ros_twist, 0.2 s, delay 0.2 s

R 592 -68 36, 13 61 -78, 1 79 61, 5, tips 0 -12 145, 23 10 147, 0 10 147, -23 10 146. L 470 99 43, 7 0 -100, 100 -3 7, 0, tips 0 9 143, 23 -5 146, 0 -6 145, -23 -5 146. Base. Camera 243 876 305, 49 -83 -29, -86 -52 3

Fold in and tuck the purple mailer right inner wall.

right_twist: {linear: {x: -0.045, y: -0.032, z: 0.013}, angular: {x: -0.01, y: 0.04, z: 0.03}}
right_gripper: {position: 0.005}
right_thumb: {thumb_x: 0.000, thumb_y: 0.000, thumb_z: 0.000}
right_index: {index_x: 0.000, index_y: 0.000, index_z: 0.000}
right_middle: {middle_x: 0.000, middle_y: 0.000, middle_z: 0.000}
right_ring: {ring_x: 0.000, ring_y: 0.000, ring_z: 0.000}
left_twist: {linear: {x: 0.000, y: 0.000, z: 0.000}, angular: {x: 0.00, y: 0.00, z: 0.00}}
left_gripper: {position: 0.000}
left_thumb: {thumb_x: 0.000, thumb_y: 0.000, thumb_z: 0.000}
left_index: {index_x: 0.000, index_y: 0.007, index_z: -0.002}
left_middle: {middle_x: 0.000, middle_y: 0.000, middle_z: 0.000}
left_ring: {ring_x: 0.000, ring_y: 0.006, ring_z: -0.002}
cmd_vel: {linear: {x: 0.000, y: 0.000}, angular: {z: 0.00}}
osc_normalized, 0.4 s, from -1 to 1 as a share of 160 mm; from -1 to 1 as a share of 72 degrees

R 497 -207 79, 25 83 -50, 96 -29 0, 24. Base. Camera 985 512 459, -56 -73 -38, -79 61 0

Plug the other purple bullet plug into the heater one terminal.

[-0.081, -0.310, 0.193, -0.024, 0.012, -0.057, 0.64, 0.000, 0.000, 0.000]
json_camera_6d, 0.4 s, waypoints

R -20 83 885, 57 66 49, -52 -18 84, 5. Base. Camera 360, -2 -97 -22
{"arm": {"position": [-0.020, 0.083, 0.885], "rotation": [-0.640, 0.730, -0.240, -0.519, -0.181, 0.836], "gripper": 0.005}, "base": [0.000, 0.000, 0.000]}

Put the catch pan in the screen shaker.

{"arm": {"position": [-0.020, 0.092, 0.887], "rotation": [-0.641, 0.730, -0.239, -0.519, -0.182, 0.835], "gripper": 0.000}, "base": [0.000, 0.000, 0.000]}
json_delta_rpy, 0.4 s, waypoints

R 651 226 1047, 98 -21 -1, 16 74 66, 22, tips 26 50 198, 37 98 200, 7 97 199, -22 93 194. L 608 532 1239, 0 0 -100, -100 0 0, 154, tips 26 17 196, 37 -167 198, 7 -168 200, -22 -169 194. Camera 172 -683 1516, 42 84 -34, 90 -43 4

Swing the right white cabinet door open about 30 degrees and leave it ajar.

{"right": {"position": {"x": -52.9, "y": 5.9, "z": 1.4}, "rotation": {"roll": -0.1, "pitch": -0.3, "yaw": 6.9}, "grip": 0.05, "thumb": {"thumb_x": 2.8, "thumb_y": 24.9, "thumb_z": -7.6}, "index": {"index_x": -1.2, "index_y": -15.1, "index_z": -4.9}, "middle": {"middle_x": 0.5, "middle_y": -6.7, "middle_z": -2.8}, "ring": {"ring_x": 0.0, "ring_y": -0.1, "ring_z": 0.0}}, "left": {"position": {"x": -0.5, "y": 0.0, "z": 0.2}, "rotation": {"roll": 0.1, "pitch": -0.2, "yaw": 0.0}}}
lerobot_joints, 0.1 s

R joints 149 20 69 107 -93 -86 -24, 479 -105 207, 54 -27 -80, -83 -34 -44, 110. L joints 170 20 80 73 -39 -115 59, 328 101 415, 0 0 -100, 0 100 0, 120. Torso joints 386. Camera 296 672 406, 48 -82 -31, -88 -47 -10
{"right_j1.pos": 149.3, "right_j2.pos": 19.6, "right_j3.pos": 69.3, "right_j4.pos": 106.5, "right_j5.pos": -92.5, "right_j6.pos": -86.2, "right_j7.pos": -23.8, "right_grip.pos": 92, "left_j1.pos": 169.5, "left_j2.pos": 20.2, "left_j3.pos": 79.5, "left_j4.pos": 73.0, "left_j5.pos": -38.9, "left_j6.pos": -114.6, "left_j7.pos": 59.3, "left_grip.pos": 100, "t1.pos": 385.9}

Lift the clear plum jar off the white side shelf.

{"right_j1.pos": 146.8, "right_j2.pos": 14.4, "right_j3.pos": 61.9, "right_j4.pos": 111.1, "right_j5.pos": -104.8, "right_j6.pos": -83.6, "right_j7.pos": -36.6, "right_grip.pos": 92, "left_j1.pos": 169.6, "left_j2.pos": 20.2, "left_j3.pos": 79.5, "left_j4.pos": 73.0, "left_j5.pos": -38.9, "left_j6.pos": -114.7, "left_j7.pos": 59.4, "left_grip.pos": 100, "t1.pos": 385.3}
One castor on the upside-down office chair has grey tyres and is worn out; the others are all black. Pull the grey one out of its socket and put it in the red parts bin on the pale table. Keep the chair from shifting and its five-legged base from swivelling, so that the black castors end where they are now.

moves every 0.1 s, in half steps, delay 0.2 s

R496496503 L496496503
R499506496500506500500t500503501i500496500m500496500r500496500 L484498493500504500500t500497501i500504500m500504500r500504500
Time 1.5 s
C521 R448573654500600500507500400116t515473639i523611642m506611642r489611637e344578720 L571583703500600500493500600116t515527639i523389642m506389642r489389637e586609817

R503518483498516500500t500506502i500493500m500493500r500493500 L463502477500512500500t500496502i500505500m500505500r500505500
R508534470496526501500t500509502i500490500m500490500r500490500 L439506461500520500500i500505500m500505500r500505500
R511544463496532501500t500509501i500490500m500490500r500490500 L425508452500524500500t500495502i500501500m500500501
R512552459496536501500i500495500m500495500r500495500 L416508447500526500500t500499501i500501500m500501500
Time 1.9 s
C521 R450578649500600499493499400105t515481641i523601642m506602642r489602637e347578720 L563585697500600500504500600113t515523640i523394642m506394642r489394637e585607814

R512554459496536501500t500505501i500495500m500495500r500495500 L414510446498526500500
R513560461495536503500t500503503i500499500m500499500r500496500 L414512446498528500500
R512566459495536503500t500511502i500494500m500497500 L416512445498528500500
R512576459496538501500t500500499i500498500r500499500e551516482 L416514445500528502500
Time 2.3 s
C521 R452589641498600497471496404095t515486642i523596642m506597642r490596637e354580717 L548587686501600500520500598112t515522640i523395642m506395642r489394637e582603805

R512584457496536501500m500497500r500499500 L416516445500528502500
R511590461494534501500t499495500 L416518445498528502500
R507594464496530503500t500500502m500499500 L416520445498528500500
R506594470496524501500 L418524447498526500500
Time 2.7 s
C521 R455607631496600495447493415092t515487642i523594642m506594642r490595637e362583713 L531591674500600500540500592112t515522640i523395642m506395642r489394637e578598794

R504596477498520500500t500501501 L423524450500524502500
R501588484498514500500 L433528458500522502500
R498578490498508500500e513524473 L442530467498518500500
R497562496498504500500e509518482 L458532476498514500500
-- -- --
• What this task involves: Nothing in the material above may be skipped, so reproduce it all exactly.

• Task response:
ros_twist, 0.2 s, delay 0.2 s

R 592 -68 36, 13 61 -78, 1 79 61, 5, tips 0 -12 145, 23 10 147, 0 10 147, -23 10 146. L 470 99 43, 7 0 -100, 100 -3 7, 0, tips 0 9 143, 23 -5 146, 0 -6 145, -23 -5 146. Base. Camera 243 876 305, 49 -83 -29, -86 -52 3

Fold in and tuck the purple mailer right inner wall.

right_twist: {linear: {x: -0.045, y: -0.032, z: 0.013}, angular: {x: -0.01, y: 0.04, z: 0.03}}
right_gripper: {position: 0.005}
right_thumb: {thumb_x: 0.000, thumb_y: 0.000, thumb_z: 0.000}
right_index: {index_x: 0.000, index_y: 0.000, index_z: 0.000}
right_middle: {middle_x: 0.000, middle_y: 0.000, middle_z: 0.000}
right_ring: {ring_x: 0.000, ring_y: 0.000, ring_z: 0.000}
left_twist: {linear: {x: 0.000, y: 0.000, z: 0.000}, angular: {x: 0.00, y: 0.00, z: 0.00}}
left_gripper: {position: 0.000}
left_thumb: {thumb_x: 0.000, thumb_y: 0.000, thumb_z: 0.000}
left_index: {index_x: 0.000, index_y: 0.007, index_z: -0.002}
left_middle: {middle_x: 0.000, middle_y: 0.000, middle_z: 0.000}
left_ring: {ring_x: 0.000, ring_y: 0.006, ring_z: -0.002}
cmd_vel: {linear: {x: 0.000, y: 0.000}, angular: {z: 0.00}}
osc_normalized, 0.4 s, from -1 to 1 as a share of 160 mm; from -1 to 1 as a share of 72 degrees

R 497 -207 79, 25 83 -50, 96 -29 0, 24. Base. Camera 985 512 459, -56 -73 -38, -79 61 0

Plug the other purple bullet plug into the heater one terminal.

[-0.081, -0.310, 0.193, -0.024, 0.012, -0.057, 0.64, 0.000, 0.000, 0.000]
json_camera_6d, 0.4 s, waypoints

R -20 83 885, 57 66 49, -52 -18 84, 5. Base. Camera 360, -2 -97 -22
{"arm": {"position": [-0.020, 0.083, 0.885], "rotation": [-0.640, 0.730, -0.240, -0.519, -0.181, 0.836], "gripper": 0.005}, "base": [0.000, 0.000, 0.000]}

Put the catch pan in the screen shaker.

{"arm": {"position": [-0.020, 0.092, 0.887], "rotation": [-0.641, 0.730, -0.239, -0.519, -0.182, 0.835], "gripper": 0.000}, "base": [0.000, 0.000, 0.000]}
json_delta_rpy, 0.4 s, waypoints

R 651 226 1047, 98 -21 -1, 16 74 66, 22, tips 26 50 198, 37 98 200, 7 97 199, -22 93 194. L 608 532 1239, 0 0 -100, -100 0 0, 154, tips 26 17 196, 37 -167 198, 7 -168 200, -22 -169 194. Camera 172 -683 1516, 42 84 -34, 90 -43 4

Swing the right white cabinet door open about 30 degrees and leave it ajar.

{"right": {"position": {"x": -52.9, "y": 5.9, "z": 1.4}, "rotation": {"roll": -0.1, "pitch": -0.3, "yaw": 6.9}, "grip": 0.05, "thumb": {"thumb_x": 2.8, "thumb_y": 24.9, "thumb_z": -7.6}, "index": {"index_x": -1.2, "index_y": -15.1, "index_z": -4.9}, "middle": {"middle_x": 0.5, "middle_y": -6.7, "middle_z": -2.8}, "ring": {"ring_x": 0.0, "ring_y": -0.1, "ring_z": 0.0}}, "left": {"position": {"x": -0.5, "y": 0.0, "z": 0.2}, "rotation": {"roll": 0.1, "pitch": -0.2, "yaw": 0.0}}}
lerobot_joints, 0.1 s

R joints 149 20 69 107 -93 -86 -24, 479 -105 207, 54 -27 -80, -83 -34 -44, 110. L joints 170 20 80 73 -39 -115 59, 328 101 415, 0 0 -100, 0 100 0, 120. Torso joints 386. Camera 296 672 406, 48 -82 -31, -88 -47 -10
{"right_j1.pos": 149.3, "right_j2.pos": 19.6, "right_j3.pos": 69.3, "right_j4.pos": 106.5, "right_j5.pos": -92.5, "right_j6.pos": -86.2, "right_j7.pos": -23.8, "right_grip.pos": 92, "left_j1.pos": 169.5, "left_j2.pos": 20.2, "left_j3.pos": 79.5, "left_j4.pos": 73.0, "left_j5.pos": -38.9, "left_j6.pos": -114.6, "left_j7.pos": 59.3, "left_grip.pos": 100, "t1.pos": 385.9}

Lift the clear plum jar off the white side shelf.

{"right_j1.pos": 146.8, "right_j2.pos": 14.4, "right_j3.pos": 61.9, "right_j4.pos": 111.1, "right_j5.pos": -104.8, "right_j6.pos": -83.6, "right_j7.pos": -36.6, "right_grip.pos": 92, "left_j1.pos": 169.6, "left_j2.pos": 20.2, "left_j3.pos": 79.5, "left_j4.pos": 73.0, "left_j5.pos": -38.9, "left_j6.pos": -114.7, "left_j7.pos": 59.4, "left_grip.pos": 100, "t1.pos": 385.3}
One castor on the upside-down office chair has grey tyres and is worn out; the others are all black. Pull the grey one out of its socket and put it in the red parts bin on the pale table. Keep the chair from shifting and its five-legged base from swivelling, so that the black castors end where they are now.

moves every 0.1 s, in half steps, delay 0.2 s

R496496503 L496496503
R499506496500506500500t500503501i500496500m500496500r500496500 L484498493500504500500t500497501i500504500m500504500r500504500
Time 1.5 s
C521 R448573654500600500507500400116t515473639i523611642m506611642r489611637e344578720 L571583703500600500493500600116t515527639i523389642m506389642r489389637e586609817

R503518483498516500500t500506502i500493500m500493500r500493500 L463502477500512500500t500496502i500505500m500505500r500505500
R508534470496526501500t500509502i500490500m500490500r500490500 L439506461500520500500i500505500m500505500r500505500
R511544463496532501500t500509501i500490500m500490500r500490500 L425508452500524500500t500495502i500501500m500500501
R512552459496536501500i500495500m500495500r500495500 L416508447500526500500t500499501i500501500m500501500
Time 1.9 s
C521 R450578649500600499493499400105t515481641i523601642m506602642r489602637e347578720 L563585697500600500504500600113t515523640i523394642m506394642r489394637e585607814

R512554459496536501500t500505501i500495500m500495500r500495500 L414510446498526500500
R513560461495536503500t500503503i500499500m500499500r500496500 L414512446498528500500
R512566459495536503500t500511502i500494500m500497500 L416512445498528500500
R512576459496538501500t500500499i500498500r500499500e551516482 L416514445500528502500
Time 2.3 s
C521 R452589641498600497471496404095t515486642i523596642m506597642r490596637e354580717 L548587686501600500520500598112t515522640i523395642m506395642r489394637e582603805

R512584457496536501500m500497500r500499500 L416516445500528502500
R511590461494534501500t499495500 L416518445498528502500
R507594464496530503500t500500502m500499500 L416520445498528500500
R506594470496524501500 L418524447498526500500
Time 2.7 s
C521 R455607631496600495447493415092t515487642i523594642m506594642r490595637e362583713 L531591674500600500540500592112t515522640i523395642m506395642r489394637e578598794

R504596477498520500500t500501501 L423524450500524502500
R501588484498514500500 L433528458500522502500
R498578490498508500500e513524473 L442530467498518500500
R497562496498504500500e509518482 L458532476498514500500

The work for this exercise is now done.